CDP in Yuma County, Arizona

Gadsden is a census-designated place (CDP) and colonia in Yuma County, Arizona, United States. The population was 953 at the 2000 census. It is part of San Luis, Arizona and the Yuma County Metropolitan Statistical Area.

==Geography==
Gadsden is located at (32.557903, -114.783280).

According to the United States Census Bureau, the CDP has a total area of 1.7 sqmi, all land.

==Demographics==

As of the census of 2000, there were 953 people, 236 households, and 206 families residing in the CDP. The population density was 550.5 PD/sqmi. There were 287 housing units at an average density of 165.8 /sqmi. The racial makeup of the CDP was 40.9% White, 3.6% Native American, 0.3% Asian, 0.2% Pacific Islander, 53.6% from other races, and 1.4% from two or more races. 93.8% of the population were Hispanic or Latino of any race.

There were 236 households, out of which 61.0% had children under the age of 18 living with them, 67.4% were married couples living together, 15.3% had a female householder with no husband present, and 12.7% were non-families. 11.9% of all households were made up of individuals, and 4.2% had someone living alone who was 65 years of age or older. The average household size was 4.04 and the average family size was 4.39.

In the CDP, the population was spread out, with 39.3% under the age of 18, 10.7% from 18 to 24, 27.8% from 25 to 44, 15.8% from 45 to 64, and 6.3% who were 65 years of age or older. The median age was 25 years. For every 100 females, there were 102.3 males. For every 100 females age 18 and over, there were 95.9 males.

The median income for a household in the CDP was $21,000, and the median income for a family was $21,000. Males had a median income of $18,365 versus $16,875 for females.
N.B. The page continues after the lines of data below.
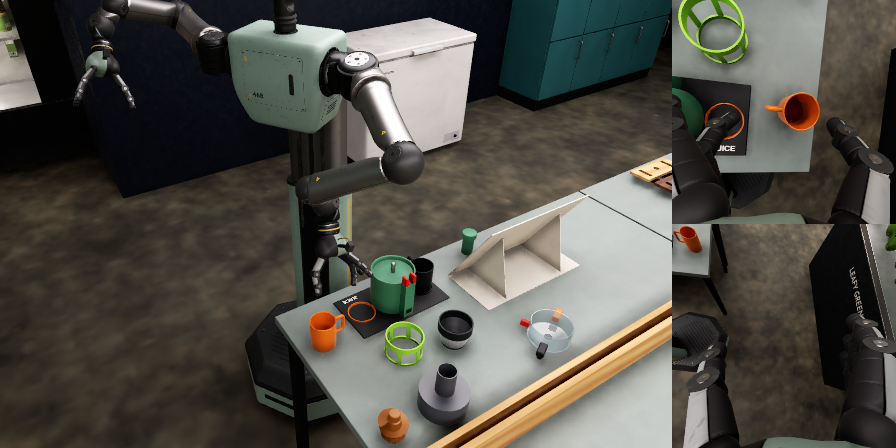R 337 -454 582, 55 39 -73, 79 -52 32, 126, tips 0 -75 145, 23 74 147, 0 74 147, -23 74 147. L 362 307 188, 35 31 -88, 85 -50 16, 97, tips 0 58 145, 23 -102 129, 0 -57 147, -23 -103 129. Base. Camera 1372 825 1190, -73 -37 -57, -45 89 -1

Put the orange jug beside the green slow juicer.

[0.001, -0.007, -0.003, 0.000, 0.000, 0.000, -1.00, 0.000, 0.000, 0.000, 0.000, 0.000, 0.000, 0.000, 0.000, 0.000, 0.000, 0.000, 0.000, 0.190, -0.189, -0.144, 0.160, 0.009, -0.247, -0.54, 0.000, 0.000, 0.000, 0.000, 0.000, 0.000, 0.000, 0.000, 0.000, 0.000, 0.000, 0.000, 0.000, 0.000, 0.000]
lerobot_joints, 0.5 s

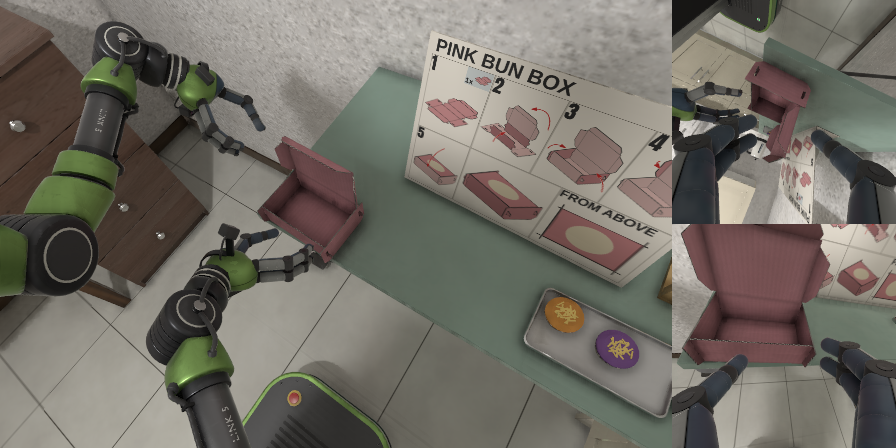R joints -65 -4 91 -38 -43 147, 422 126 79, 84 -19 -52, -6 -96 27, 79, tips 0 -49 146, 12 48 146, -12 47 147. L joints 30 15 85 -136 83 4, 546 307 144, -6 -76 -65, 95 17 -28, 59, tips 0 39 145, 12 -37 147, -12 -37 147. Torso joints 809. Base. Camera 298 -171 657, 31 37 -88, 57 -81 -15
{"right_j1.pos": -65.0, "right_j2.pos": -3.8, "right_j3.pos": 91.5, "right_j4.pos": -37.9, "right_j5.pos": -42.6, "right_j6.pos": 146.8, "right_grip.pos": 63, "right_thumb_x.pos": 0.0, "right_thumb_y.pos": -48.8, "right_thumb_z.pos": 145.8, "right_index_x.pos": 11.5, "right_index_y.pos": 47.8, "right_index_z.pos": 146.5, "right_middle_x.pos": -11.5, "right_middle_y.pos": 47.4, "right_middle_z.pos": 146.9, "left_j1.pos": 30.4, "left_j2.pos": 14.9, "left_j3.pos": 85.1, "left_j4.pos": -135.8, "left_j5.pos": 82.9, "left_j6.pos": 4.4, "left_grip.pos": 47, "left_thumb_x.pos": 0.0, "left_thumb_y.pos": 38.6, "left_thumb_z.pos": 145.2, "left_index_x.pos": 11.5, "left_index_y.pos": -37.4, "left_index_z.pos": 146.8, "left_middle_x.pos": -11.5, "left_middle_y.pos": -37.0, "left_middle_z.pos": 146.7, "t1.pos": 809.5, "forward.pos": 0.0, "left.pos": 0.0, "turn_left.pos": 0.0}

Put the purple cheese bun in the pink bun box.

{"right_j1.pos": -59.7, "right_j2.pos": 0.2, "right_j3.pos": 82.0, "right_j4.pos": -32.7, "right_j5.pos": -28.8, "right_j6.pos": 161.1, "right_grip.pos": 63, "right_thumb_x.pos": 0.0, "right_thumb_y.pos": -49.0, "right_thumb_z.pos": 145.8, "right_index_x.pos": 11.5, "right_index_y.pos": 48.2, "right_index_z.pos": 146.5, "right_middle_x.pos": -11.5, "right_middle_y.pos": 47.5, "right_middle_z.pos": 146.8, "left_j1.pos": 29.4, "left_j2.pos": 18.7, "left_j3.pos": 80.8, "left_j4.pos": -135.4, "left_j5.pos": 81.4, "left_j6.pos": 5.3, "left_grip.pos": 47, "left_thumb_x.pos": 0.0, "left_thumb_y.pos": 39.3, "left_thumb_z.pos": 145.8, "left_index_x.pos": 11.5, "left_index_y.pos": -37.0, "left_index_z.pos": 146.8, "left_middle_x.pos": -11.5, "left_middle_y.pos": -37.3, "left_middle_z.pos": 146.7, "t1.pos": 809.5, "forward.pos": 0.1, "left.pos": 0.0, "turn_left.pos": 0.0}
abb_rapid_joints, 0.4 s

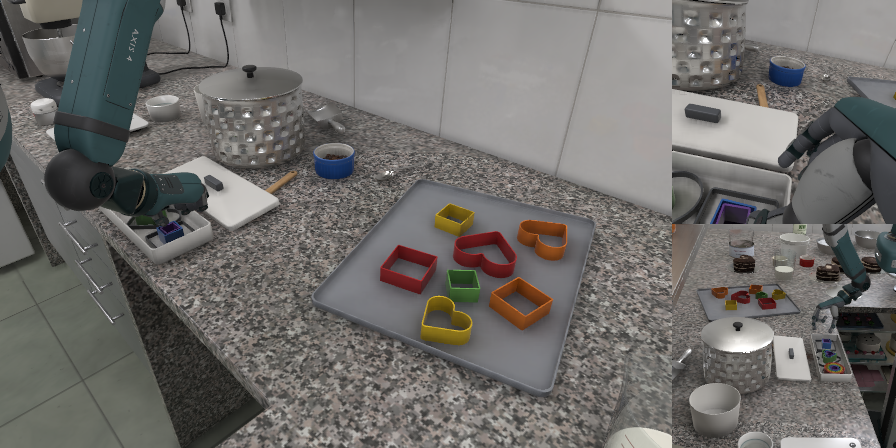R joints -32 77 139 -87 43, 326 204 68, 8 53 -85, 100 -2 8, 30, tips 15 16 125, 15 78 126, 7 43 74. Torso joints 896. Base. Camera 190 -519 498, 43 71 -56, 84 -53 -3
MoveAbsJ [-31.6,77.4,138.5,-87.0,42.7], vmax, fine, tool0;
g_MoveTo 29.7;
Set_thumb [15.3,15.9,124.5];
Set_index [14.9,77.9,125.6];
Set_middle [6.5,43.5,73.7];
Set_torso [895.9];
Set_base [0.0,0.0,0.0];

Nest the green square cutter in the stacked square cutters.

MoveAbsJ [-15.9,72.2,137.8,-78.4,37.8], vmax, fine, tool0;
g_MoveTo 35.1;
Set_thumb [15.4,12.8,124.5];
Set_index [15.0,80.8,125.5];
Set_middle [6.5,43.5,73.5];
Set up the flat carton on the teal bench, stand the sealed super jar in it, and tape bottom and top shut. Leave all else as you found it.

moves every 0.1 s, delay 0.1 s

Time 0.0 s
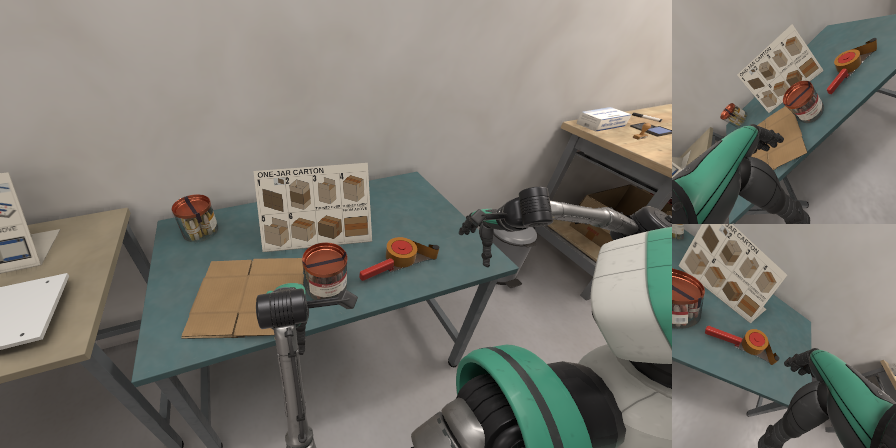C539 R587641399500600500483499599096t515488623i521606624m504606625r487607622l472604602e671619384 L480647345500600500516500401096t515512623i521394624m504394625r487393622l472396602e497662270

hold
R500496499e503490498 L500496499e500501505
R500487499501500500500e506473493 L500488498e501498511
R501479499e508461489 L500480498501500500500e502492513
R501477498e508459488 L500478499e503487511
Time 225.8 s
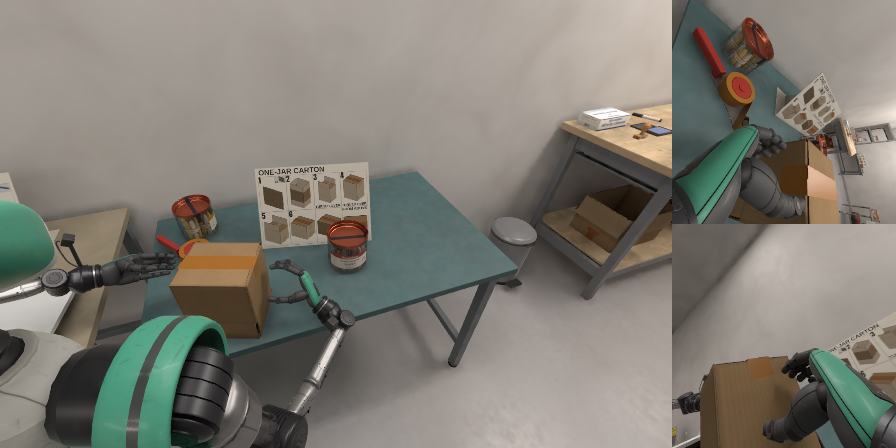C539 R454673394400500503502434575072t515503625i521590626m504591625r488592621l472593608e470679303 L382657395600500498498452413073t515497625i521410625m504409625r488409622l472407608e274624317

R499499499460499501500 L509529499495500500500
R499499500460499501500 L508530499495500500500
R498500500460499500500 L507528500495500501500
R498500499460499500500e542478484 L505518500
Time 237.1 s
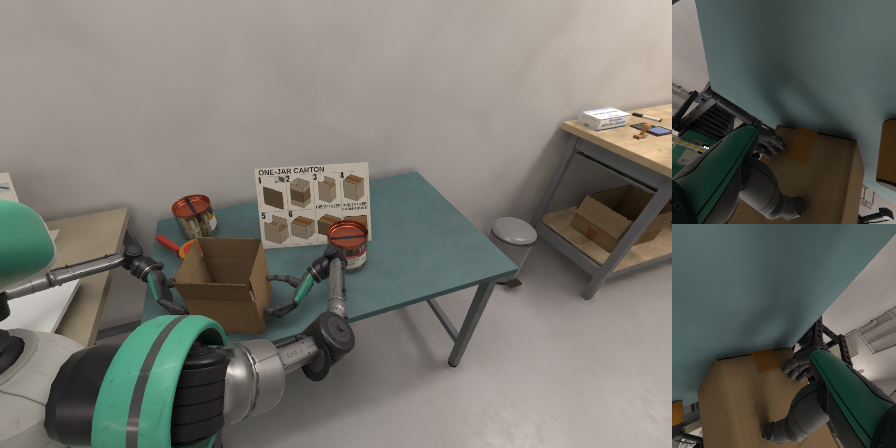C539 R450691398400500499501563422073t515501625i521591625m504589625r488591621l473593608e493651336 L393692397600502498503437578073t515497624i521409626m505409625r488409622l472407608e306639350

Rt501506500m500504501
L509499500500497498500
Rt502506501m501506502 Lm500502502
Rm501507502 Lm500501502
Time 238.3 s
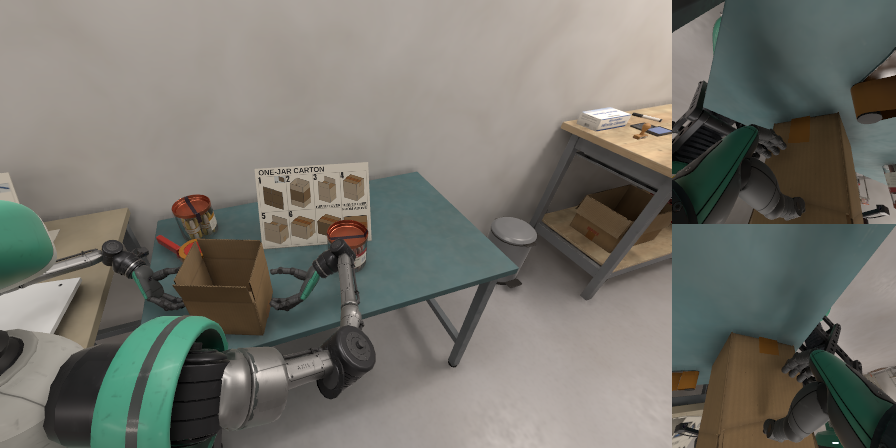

The per capita income for the CDP was $6,562. About 41.7% of families and 45.2% of the population were below the poverty line, including 51.8% of those under age 18 and 12.1% of those age 65 or over.

Historical population
| Census | Pop. | Note | %± |
| 2000 | 953 |  | — |
| 2010 | 678 |  | −28.9% |
| 2020 | 571 |  | −15.8% |
U.S. Decennial Census

==Education==
Gadsden is served by the Gadsden Elementary School District and the Yuma Union High School District.

Somerton High School is the zoned high school.